The Supreme Court refused the request shortly after the execution’s scheduled start time.

His only chance of avoiding death was for Republican South Carolina Gov. Henry McMaster to commute his sentence to life in prison. McMaster also declined Owens’ appeal, adding that he had “carefully reviewed and thoughtfully considered” his bid for mercy.

McMaster previously stated that he would follow historical precedent and reveal his decision minutes before the lethal injection begins, when prison authorities phone him and the state attorney general to ensure that there is no reason to prolong the execution. The former prosecutor vowed to study Owens’ clemency appeal but has stated that he generally trusts prosecutors and juries.

Owens was convicted of killing Irene Graves in 1999. Prosecutors claim he fired a shot into the head of the single mother of three who worked three jobs when she stated she couldn’t unlock the store’s safe.

But another murder looms over his case: following his conviction, but before being sentenced in Graves’ death, Owens fatally stabbed a fellow jail inmate, Christopher Lee.

According to an investigator’s written statement, Owens gave a lengthy confession about how he stabbed Lee, burned his eyes, choked and stomped him before claiming he did it “because I was wrongly convicted of murder.”

That confession was read to each juror and judge, who ultimately sentenced Owens to death. Owens had two distinct death convictions reversed on appeal, yet he ended up back on death row.

Owens was charged with murder for Lee’s death but was never tried. Prosecutors dismissed the charges, with the option to reinstate them in 2019, about the time Owens ran out of ordinary appeals.

Owens could be the first of many inmates to die in South Carolina’s death chamber at Broad River Correctional Institution. Five additional inmates have exhausted their appeals, and the South Carolina Supreme Court has paved the way for an execution every five weeks.

South Carolina originally attempted to reinstate executions using the firing squad after its supply of lethal injection medications ran out and no company was prepared to openly sell them anymore. However, in order to reopen the death chamber, the state passed a shield law that kept the drug supplier and much of the execution protocol secret.

To carry out executions, the state went from a three-drug technique to a new regimen that only used the sedative pentobarbital. State prison authorities say the new technique is identical to how the federal government executes inmates.

South Carolina law enables sentenced criminals to choose between lethal injection, a new firing squad, or the electric chair, which was established in 1912. Owens permitted his lawyer to decide how he died, stating that if he chose, he would be a party to his own death, and that his Christian convictions oppose suicide.

South Carolina’s last execution occurred in May 2011. It took a decade of legislative struggle — first introducing the firing squad as a technique, then adopting a shield statute — to reintroduce death punishment.

South Carolina has executed 43 prisoners since the death penalty was reinstated in the United States in 1976. In the early 2000s, it carried out an average of three executions per year.
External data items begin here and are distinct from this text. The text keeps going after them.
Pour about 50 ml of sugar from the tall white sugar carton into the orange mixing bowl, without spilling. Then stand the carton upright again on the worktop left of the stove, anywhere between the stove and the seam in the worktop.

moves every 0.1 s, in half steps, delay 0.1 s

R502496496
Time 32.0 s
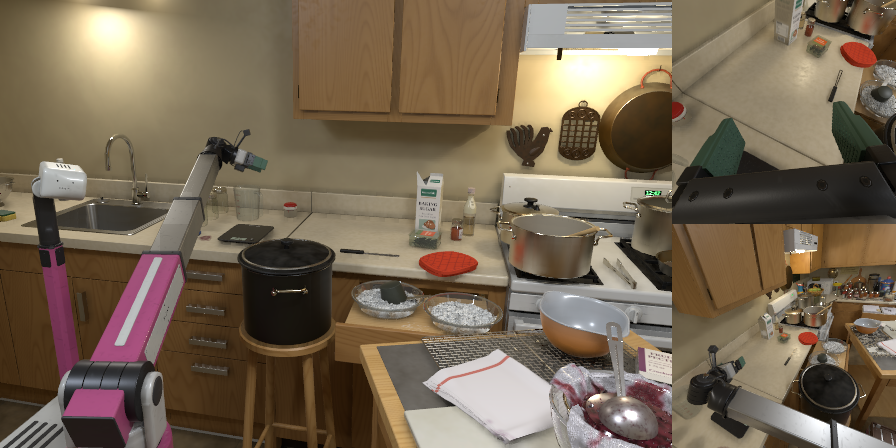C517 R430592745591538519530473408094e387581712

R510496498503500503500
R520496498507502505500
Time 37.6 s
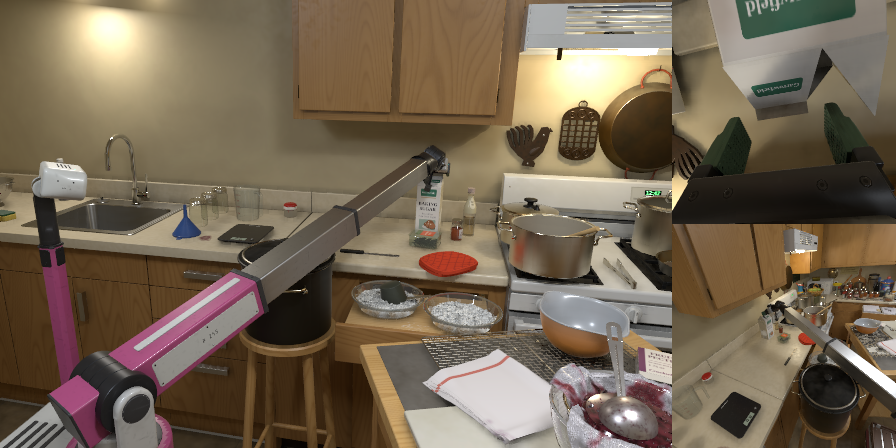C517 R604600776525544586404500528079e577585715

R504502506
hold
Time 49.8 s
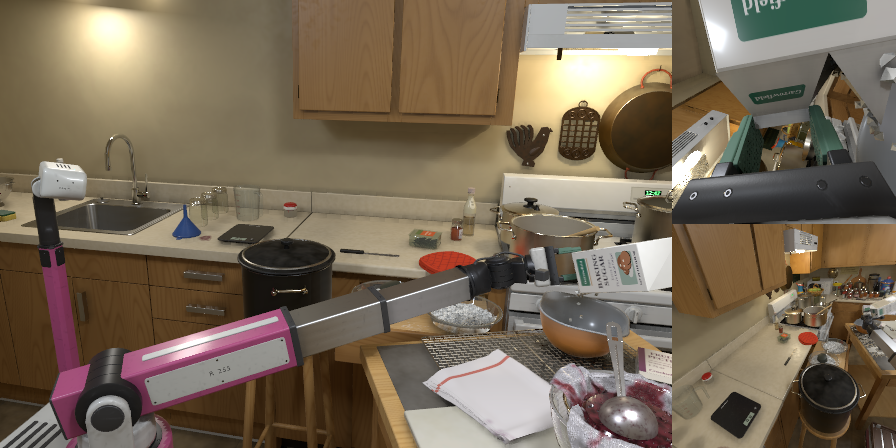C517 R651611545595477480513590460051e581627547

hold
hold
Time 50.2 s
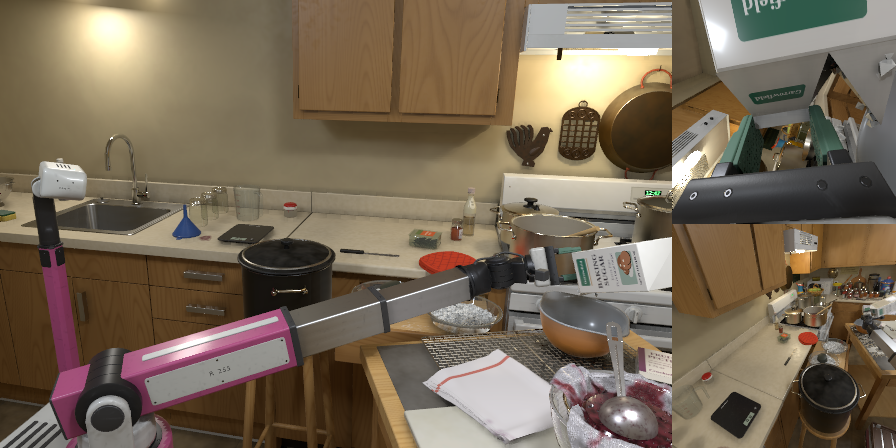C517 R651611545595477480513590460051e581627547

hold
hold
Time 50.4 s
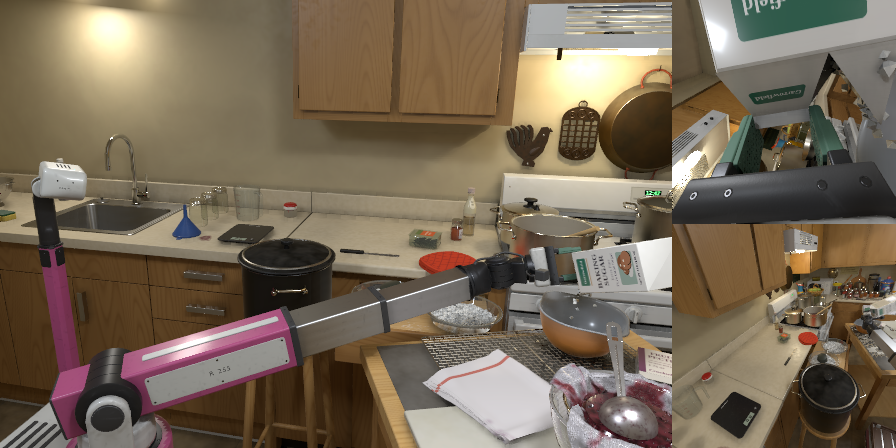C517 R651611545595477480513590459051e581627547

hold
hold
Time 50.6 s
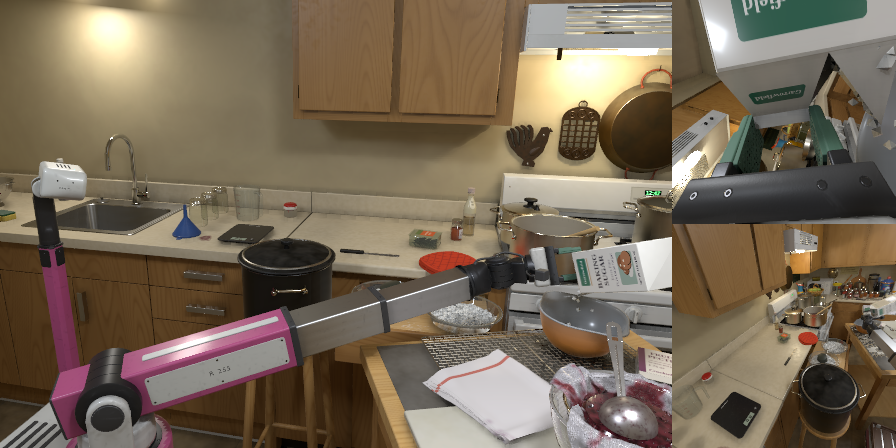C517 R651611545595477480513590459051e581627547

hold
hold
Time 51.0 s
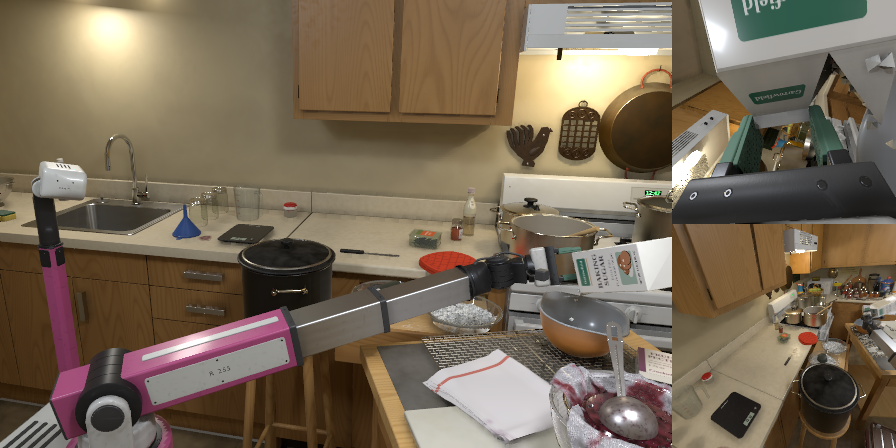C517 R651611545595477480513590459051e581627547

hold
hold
Only nine states have executed more convicts.

However, since the inadvertent execution stop, South Carolina’s death row population has decreased. As of early 2011, the state has 63 condemned inmates. It had 32 when Friday began. Following successful appeals, around 20 convicts were removed from death row and sentenced to various jail terms. Others have perished from natural causes.
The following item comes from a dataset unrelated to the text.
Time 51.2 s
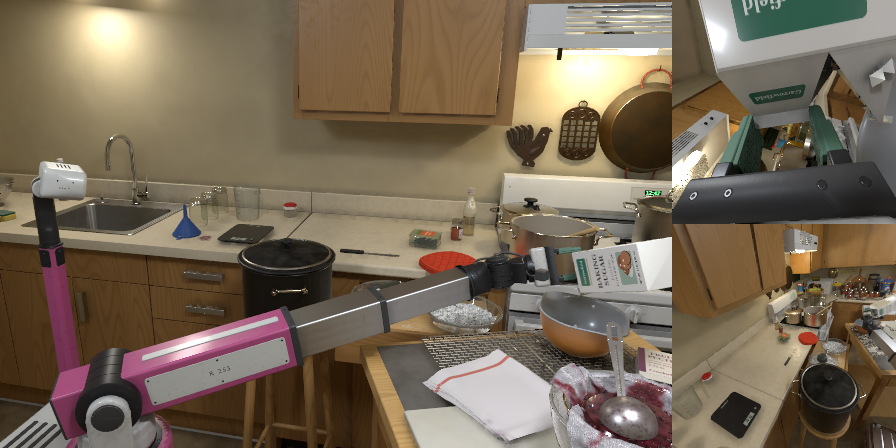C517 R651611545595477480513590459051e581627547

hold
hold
In his final appeal, Owens’ counsel claimed that prosecutors never produced scientific evidence that Owens pulled the trigger when Graves was killed, and that the primary evidence against him was a co-defendant who pleaded guilty and stated that Owens was the killer.
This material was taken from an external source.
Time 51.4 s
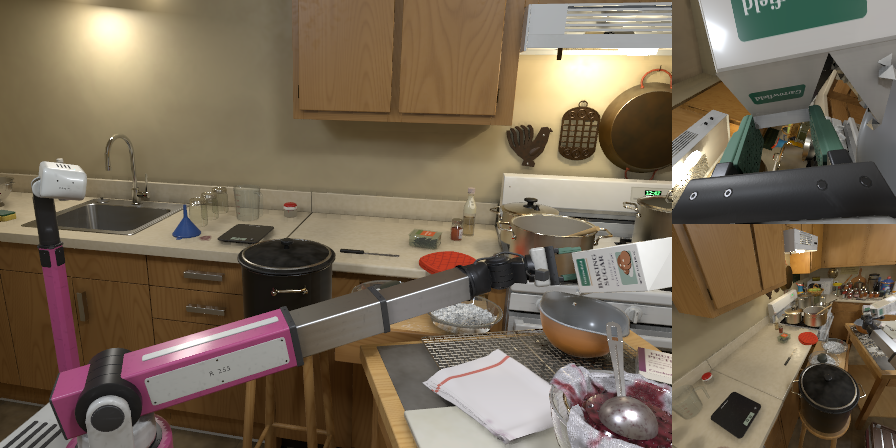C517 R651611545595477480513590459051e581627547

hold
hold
Owens’ attorneys obtained a sworn declaration from Steven Golden two days before the execution, stating that Owens was not in the business, contradicting his trial testimony. Prosecutors claimed Owens’ other buddies and previous girlfriend testified that he brags about killing the clerk.

Owens’ lawyers also claimed that he was just 19 years old at the time of the homicide and had suffered brain damage as a result of physical and sexual violence while in a juvenile prison.